Similarly to Unsworth and Robison (2016), however, the present results showed that arousal as indexed both by pretrial pupil diameter and TEPRs decreased with time-on-task. This arousal decrease with time-on-task was not influenced by the presence of background music which was in-line with the behavioural findings reported in Kiss and Linnell (2021), not showing an effect of music on time-on-task increases in reaction time. The significant overall decrease in pupillary measures with time-on-task is consistent with past research showing that pupil diameter decreases with an increase in fatigue and decrease in arousal (e.g., Beatty, 1982; Morad et al., 2000; Unsworth & Robison, 2016; Wilhelm, Giedke, Lüdtke, Bittner, Hofmann, & Wilhelm, 2001). Similarly, it is consistent with research on the LC-NE showing that, as vigilance decreases, both pretrial LC-NE activity and task-evoked LC-responses decrease (e.g., Aston-Jones et al., 1994; Aston-Jones et al., 2007). Thus, the current results show that the pupillary measures used – both pretrial pupil diameter and TEPR – accurately tracked the vigilance decrement (i.e., the decrease in arousal and increase in fatigue with time on task) in a sustained attention task.

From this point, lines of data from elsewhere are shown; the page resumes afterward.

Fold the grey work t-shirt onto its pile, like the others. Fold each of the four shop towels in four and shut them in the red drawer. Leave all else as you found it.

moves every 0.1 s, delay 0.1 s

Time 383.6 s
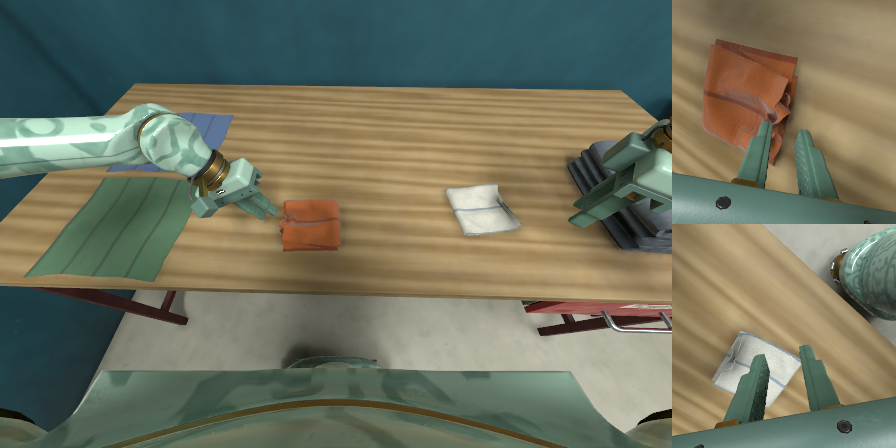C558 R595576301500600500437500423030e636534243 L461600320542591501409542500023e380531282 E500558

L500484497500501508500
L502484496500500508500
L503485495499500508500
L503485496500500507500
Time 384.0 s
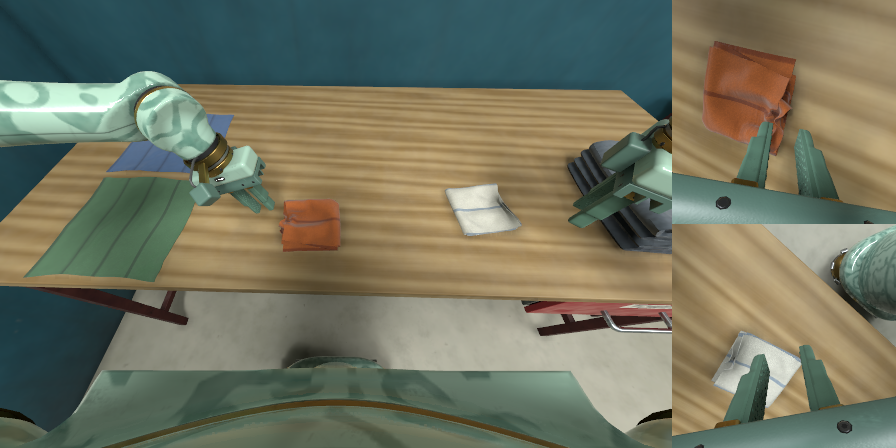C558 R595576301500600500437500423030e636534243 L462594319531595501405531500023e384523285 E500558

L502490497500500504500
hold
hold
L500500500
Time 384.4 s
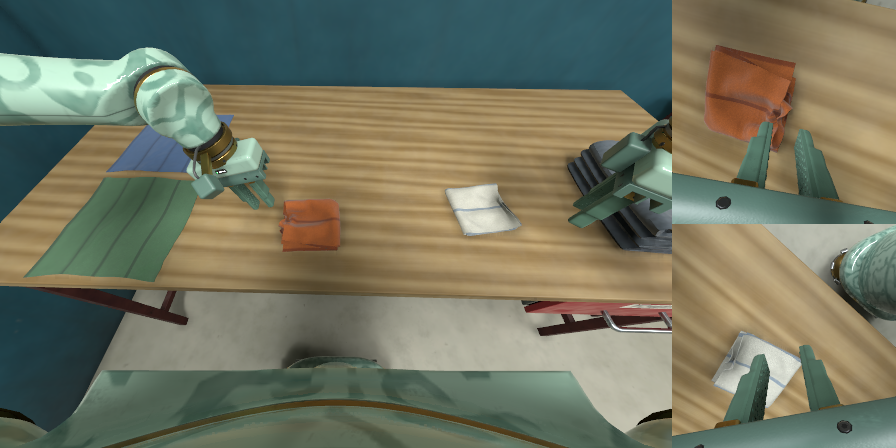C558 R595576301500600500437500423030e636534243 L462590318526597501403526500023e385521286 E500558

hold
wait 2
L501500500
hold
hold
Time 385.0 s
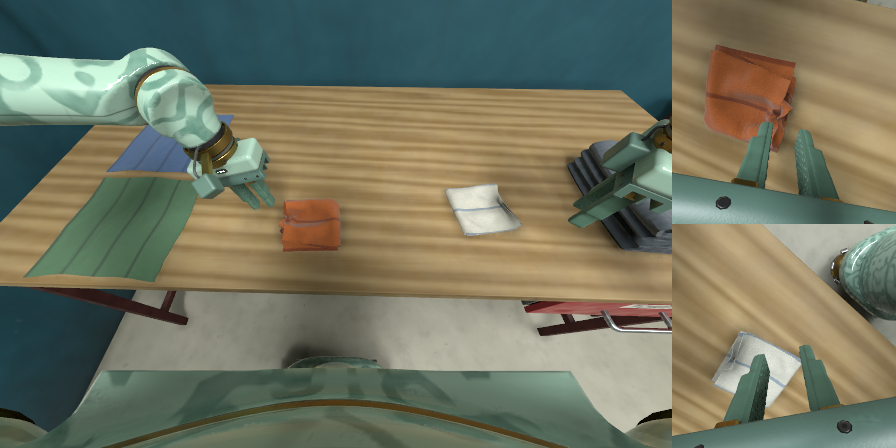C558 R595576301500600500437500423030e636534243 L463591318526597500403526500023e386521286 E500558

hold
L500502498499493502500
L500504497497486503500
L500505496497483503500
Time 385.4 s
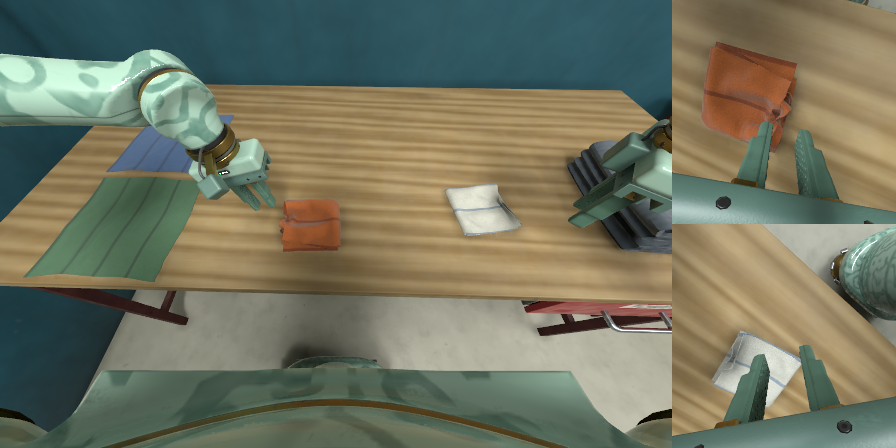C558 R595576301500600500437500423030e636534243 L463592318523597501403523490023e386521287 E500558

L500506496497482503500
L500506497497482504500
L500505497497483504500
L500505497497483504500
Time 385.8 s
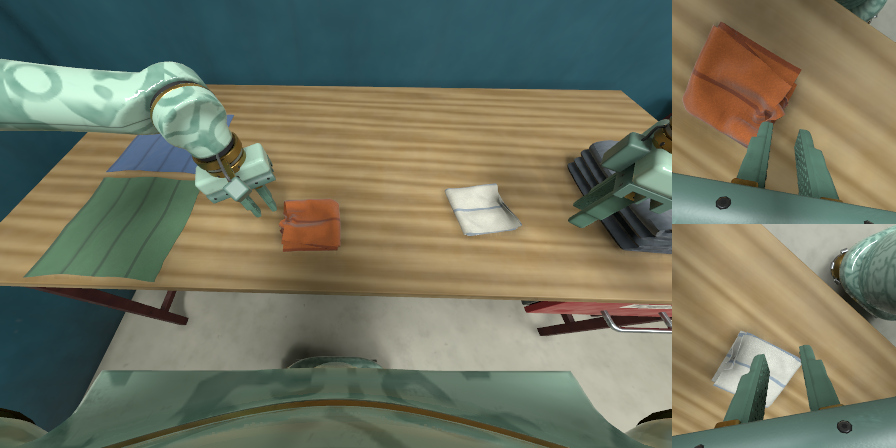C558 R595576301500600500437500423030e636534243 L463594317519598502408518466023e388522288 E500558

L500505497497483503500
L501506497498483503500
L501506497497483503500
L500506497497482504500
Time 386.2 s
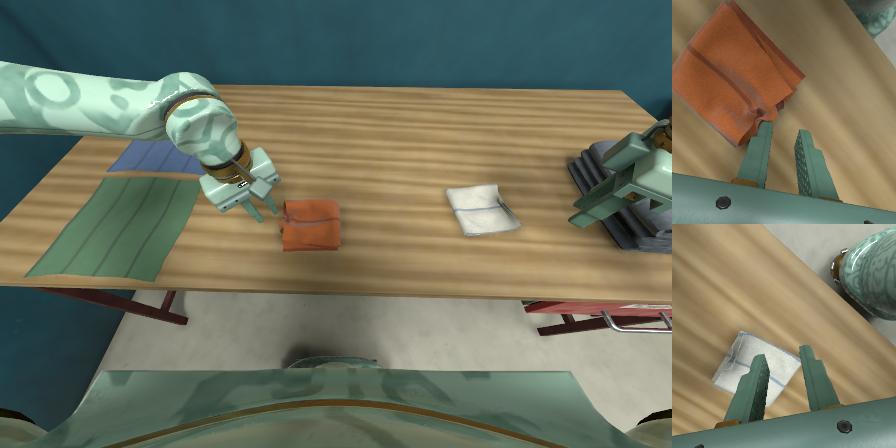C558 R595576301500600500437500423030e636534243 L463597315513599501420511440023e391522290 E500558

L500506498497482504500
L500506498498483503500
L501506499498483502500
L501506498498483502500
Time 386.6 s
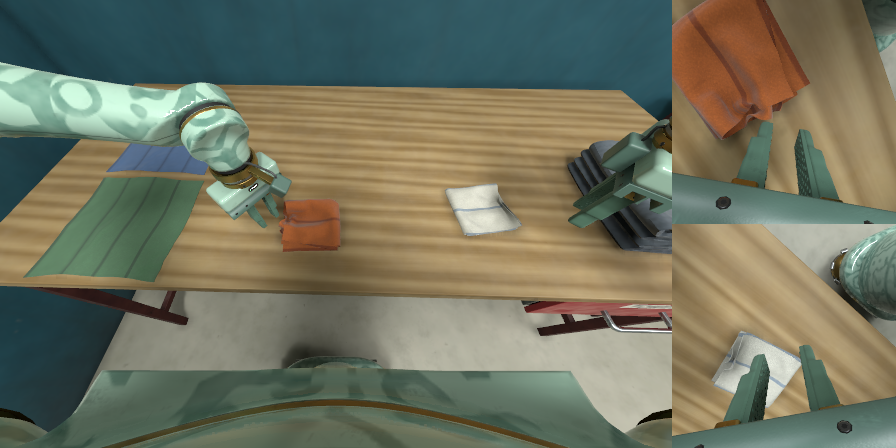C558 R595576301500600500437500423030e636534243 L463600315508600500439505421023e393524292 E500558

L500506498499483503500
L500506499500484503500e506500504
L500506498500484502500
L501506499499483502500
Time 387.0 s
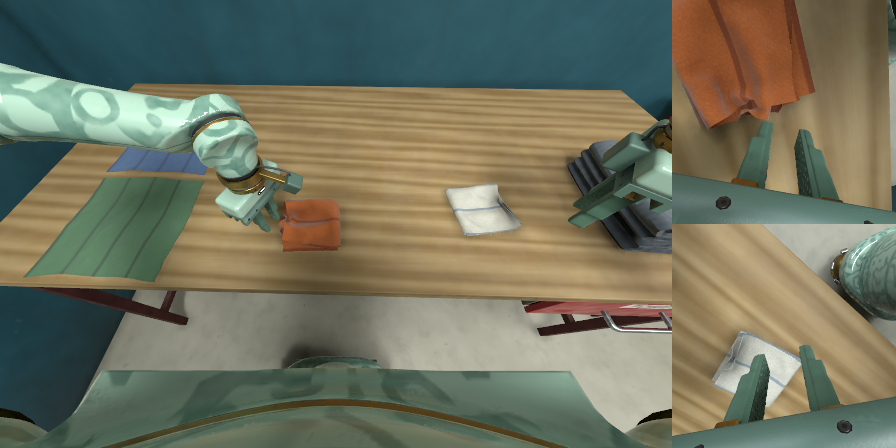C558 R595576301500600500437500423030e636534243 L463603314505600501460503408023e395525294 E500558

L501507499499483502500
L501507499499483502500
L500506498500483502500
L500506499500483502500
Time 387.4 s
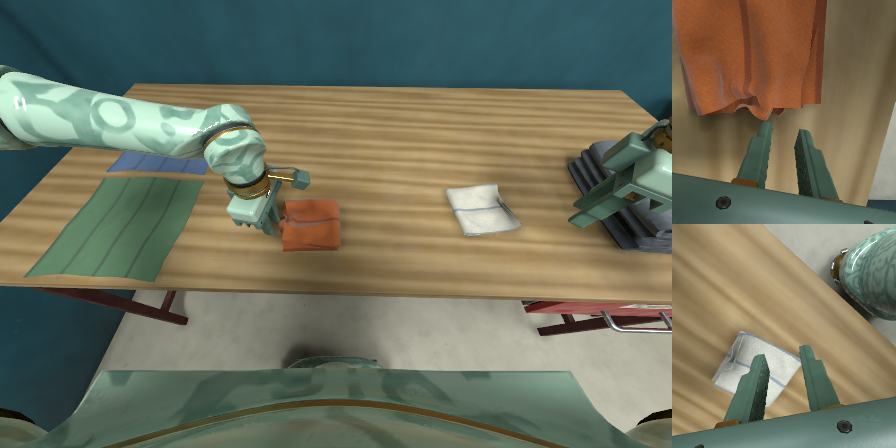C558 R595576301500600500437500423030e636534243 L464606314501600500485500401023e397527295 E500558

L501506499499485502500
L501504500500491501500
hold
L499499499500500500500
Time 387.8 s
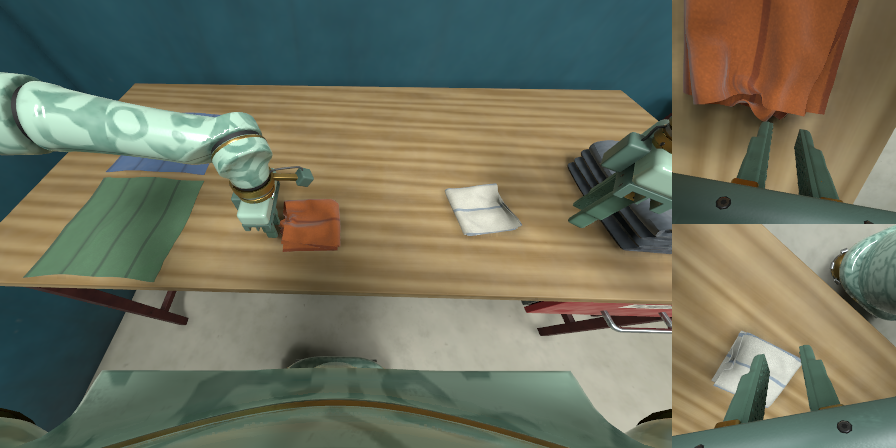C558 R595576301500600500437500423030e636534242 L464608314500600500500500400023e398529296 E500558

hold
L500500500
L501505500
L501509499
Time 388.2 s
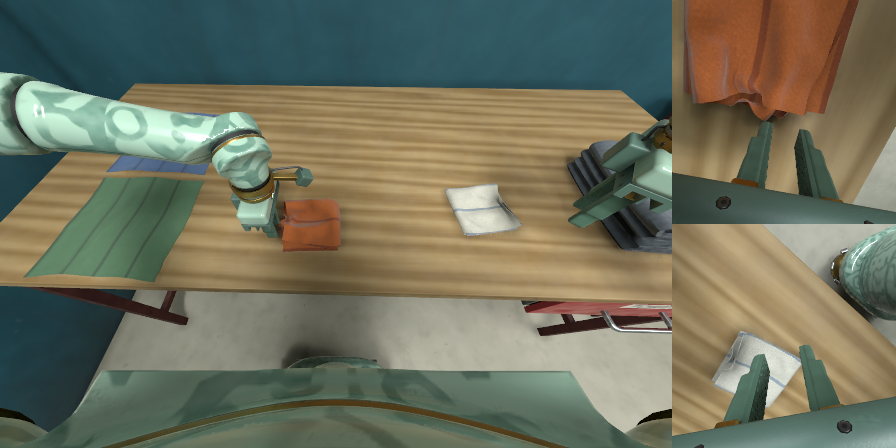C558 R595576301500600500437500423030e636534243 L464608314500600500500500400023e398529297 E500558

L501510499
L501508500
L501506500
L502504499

Although there were no time-on-task effects of music on arousal, as predicted, background music increased participants’ arousal level, as indexed by pretrial pupil diameter, compared to silence. The increase in arousal with music is in-line with findings reported in Kiss and Linnell (2021) showing that background music increased task-focus and decreased mind-wandering states, taking into account the findings just reported and work by Unsworth and Robison (2016), both linking mind-wandering states to lower arousal than task-focus states. Support for the arousal-increasing effect of music measured with pupillometry comes from both the background music literature (a Master’s thesis study conducted by Tamalinuaite, 2017) and from the broader music literature not specific to background music (e.g., Gingras et al., 2015). Notably, research highlights that when music is familiar (Jagiello et al., 2019) or liked (Bianco et al., 2019) there is even greater pupil dilation in response to music listening (when listening is not accompanied by the performance of a concurrent task). It was most likely the case that the music listened to in the current study was familiar and liked given that participants were asked to self-select the music tracks and to include tracks they normally listen to while performing attention-demanding tasks. This being the case, it makes sense that there was a significant increase in arousal during background music listening, as indexed here by an effect of music on pretrial pupil diameter, albeit not on TEPR. Nevertheless, although one can infer familiarity with and liking for the self-selected music excerpts in the current study, a limitation of the study is that these parameters of the music (i.e., liking for and familiarity with the chosen music excerpts) were not explicitly measured; to know for certain whether participants choose familiar, liked music to listen to, future studies should directly measure these parameters.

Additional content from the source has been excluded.